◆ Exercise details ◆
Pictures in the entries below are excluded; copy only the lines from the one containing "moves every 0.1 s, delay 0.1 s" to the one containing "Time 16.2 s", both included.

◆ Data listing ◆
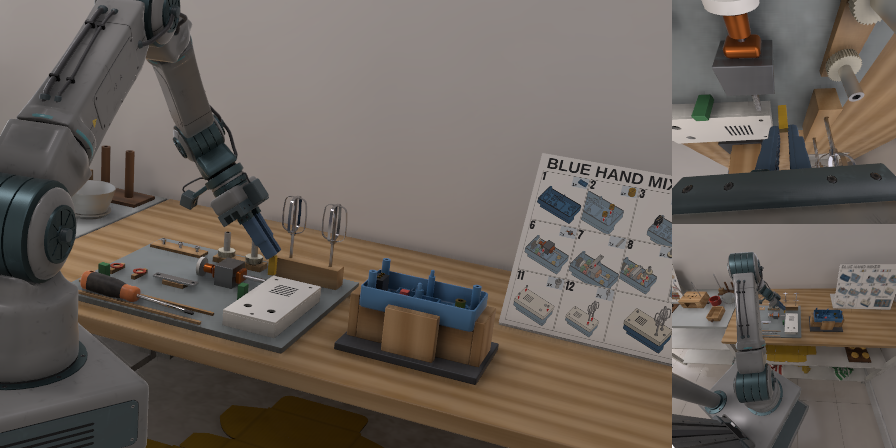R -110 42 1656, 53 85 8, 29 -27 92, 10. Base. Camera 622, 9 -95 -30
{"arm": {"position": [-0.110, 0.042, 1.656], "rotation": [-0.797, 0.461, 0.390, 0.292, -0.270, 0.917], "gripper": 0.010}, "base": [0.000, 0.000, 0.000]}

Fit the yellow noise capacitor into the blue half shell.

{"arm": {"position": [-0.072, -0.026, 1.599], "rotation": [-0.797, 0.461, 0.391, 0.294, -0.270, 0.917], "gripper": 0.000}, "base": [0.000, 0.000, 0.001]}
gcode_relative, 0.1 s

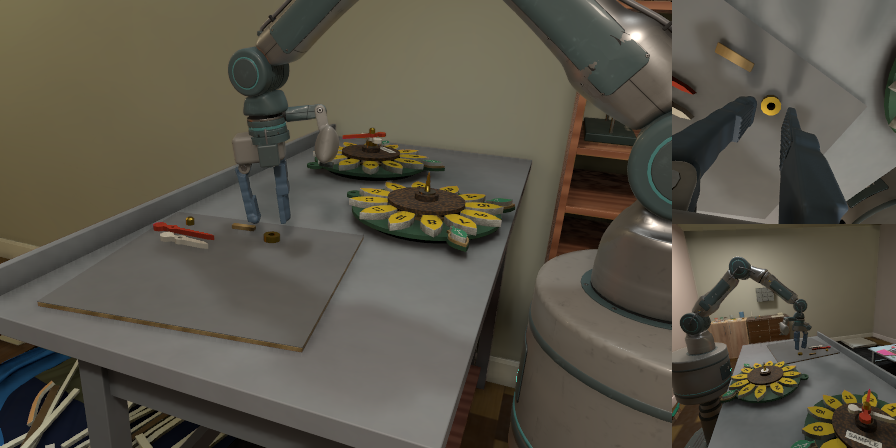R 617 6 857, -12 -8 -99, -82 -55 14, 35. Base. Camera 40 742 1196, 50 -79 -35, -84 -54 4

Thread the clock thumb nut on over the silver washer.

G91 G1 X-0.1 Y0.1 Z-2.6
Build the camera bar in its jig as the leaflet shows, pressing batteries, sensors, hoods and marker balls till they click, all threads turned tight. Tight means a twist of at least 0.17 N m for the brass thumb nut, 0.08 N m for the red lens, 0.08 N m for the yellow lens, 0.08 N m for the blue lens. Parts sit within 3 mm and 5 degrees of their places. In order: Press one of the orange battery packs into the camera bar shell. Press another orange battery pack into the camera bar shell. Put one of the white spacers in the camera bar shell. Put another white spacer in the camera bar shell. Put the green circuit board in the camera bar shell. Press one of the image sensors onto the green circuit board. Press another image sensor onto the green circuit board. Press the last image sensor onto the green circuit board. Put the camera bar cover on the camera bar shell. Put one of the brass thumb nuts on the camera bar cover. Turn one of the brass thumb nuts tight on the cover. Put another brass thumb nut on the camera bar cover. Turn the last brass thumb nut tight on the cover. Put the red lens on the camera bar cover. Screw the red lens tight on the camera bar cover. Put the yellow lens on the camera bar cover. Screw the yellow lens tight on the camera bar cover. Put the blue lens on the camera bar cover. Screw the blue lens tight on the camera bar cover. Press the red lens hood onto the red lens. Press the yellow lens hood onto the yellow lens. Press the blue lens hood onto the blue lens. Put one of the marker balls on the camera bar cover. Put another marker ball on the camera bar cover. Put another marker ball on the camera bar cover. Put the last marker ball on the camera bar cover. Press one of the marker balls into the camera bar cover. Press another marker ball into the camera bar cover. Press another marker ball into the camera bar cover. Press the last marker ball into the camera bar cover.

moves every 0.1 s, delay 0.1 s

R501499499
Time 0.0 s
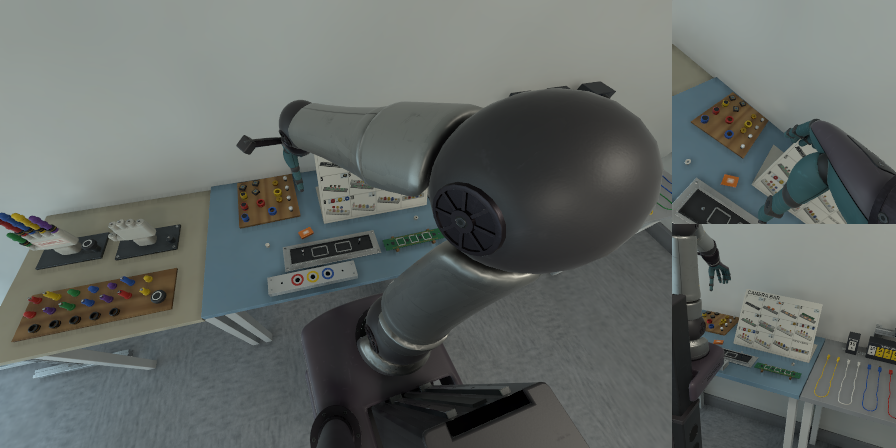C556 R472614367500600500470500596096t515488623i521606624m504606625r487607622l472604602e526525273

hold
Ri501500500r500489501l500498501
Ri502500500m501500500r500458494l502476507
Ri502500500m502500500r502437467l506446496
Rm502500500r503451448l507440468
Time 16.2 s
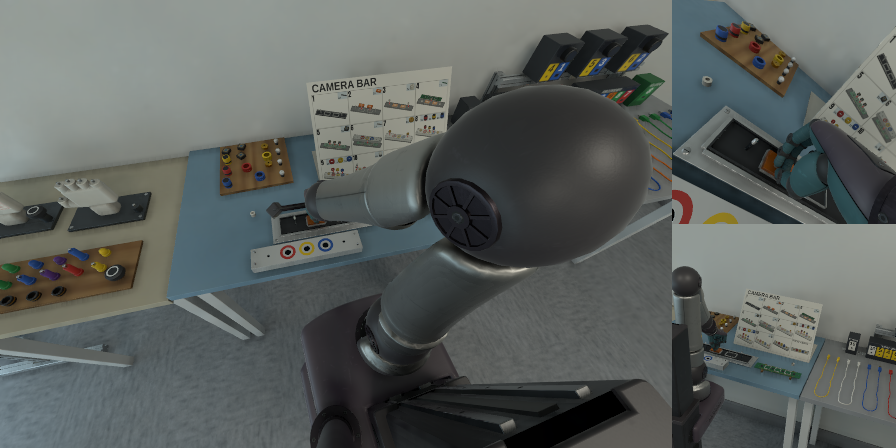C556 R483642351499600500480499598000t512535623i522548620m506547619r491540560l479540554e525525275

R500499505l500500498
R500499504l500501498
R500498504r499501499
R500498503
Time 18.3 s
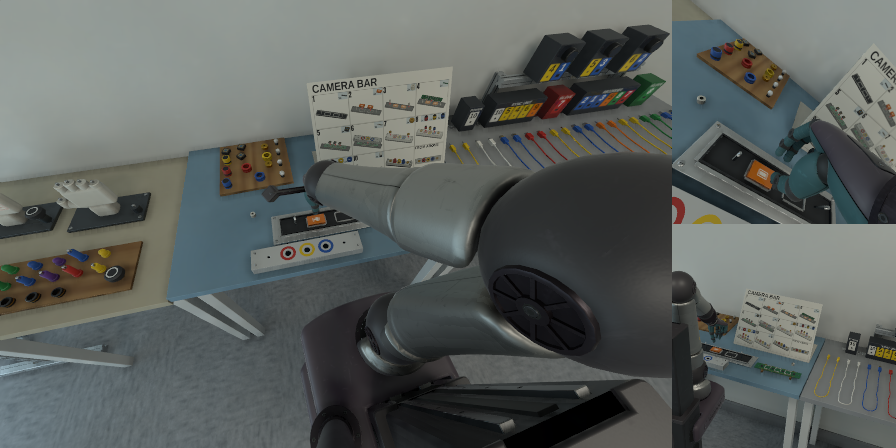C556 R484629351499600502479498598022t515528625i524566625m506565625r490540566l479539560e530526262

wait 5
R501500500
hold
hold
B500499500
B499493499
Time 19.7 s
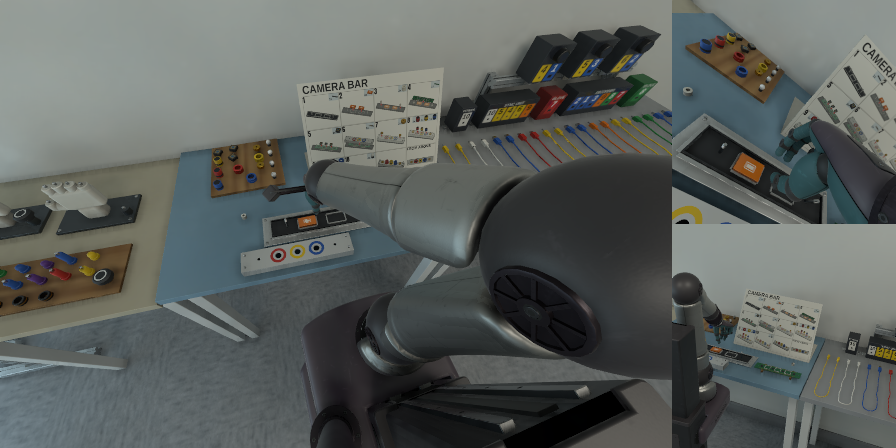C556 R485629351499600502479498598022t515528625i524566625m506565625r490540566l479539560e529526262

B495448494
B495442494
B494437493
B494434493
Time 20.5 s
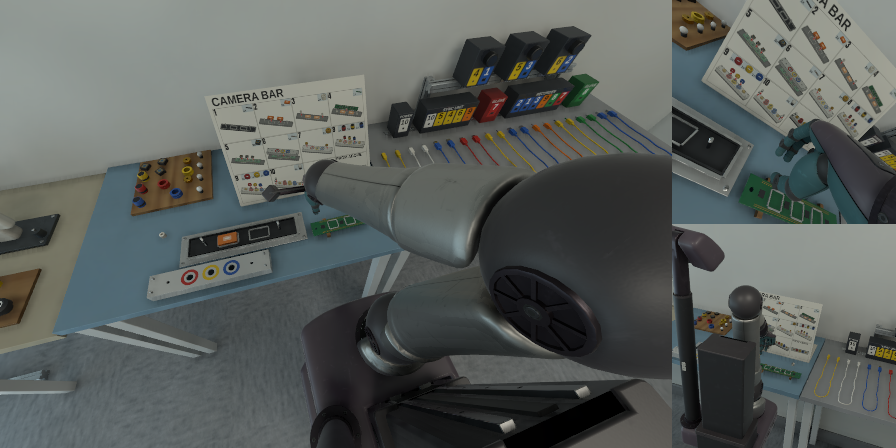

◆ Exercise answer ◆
moves every 0.1 s, delay 0.1 s

R501499499
Time 0.0 s
C556 R472614367500600500470500596096t515488623i521606624m504606625r487607622l472604602e526525273

hold
Ri501500500r500489501l500498501
Ri502500500m501500500r500458494l502476507
Ri502500500m502500500r502437467l506446496
Rm502500500r503451448l507440468
Time 16.2 s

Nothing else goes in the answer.